Crio-microscopía electrónica

Si quieres mapear las partes más pequeñas de una proteína, solo tienes unas pocas opciones: puedes convencer a millones de moléculas de proteínas individuales para que se alineen en cristales y analizarlas mediante cristalografía de rayos X. O puedes congelar instantáneamente copias de la proteína y bombardearlas con electrones, un método de menor resolución llamado microscopía crioelectrónica (crio-EM).

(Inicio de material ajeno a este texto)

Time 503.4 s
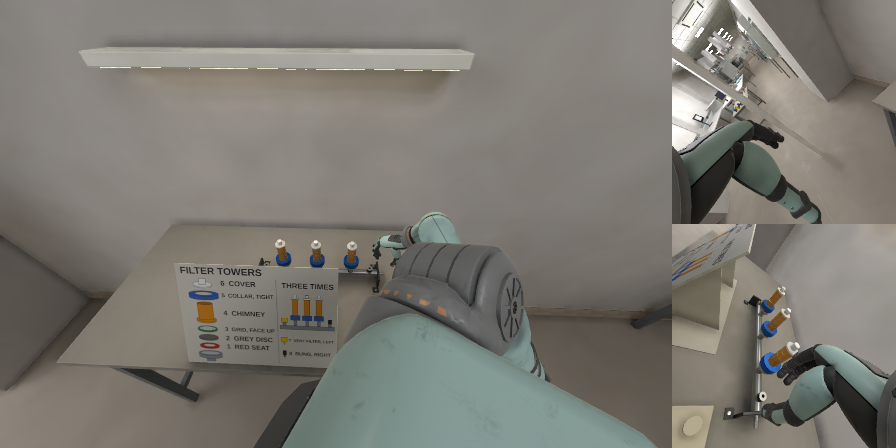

Ahora, por primera vez, los científicos han agudizado la resolución de la crio-EM al nivel atómico, lo que les permite señalar las posiciones de átomos individuales en una variedad de proteínas con una resolución que rivaliza con la cristalografía de rayos X.

En un nuevo estudio de Nature se usa una nueva fuente de electrones, un filtro de energía y una cámara para obtener una reconstrucción crio-EM con resolución de 1,7 Å para una proteína.

Aquí, por ejemplo, podemos ver como el mismo grupo de investigadores aplicando la técnica a viriones intactos para mostrar con gran resolución la estructura de la proteína S del SARS-CoV-2:

Aquí la estructura del ribosoma 70s de E. coli resuelta con la misma técnica y con resolución de 2 Å:

Las imágenes de todos los conjuntos de datos se han depositado en el Archivo Público de Imágenes de Microscopía Electrónica.

cGAS de ratón con nucleosoma reconstituido
Cryo-EM de una sola partícula de la quinasa activadora de CDK humana en complejo con ATP-gamma-S
Estructura del ribosoma bacteriano a una resolución de 2 Å
Connexin-46/50 en un entorno de lípidos dinámico resuelto por CryoEM a 1,9 Å [2087 micrografías de fotogramas múltiples compuestos por 150 fotogramas cada uno en formato TIFF]
Estructura de dos nucleosomas unidos por PARP2 humano [conjuntos de datos múltiples en formato MRCS]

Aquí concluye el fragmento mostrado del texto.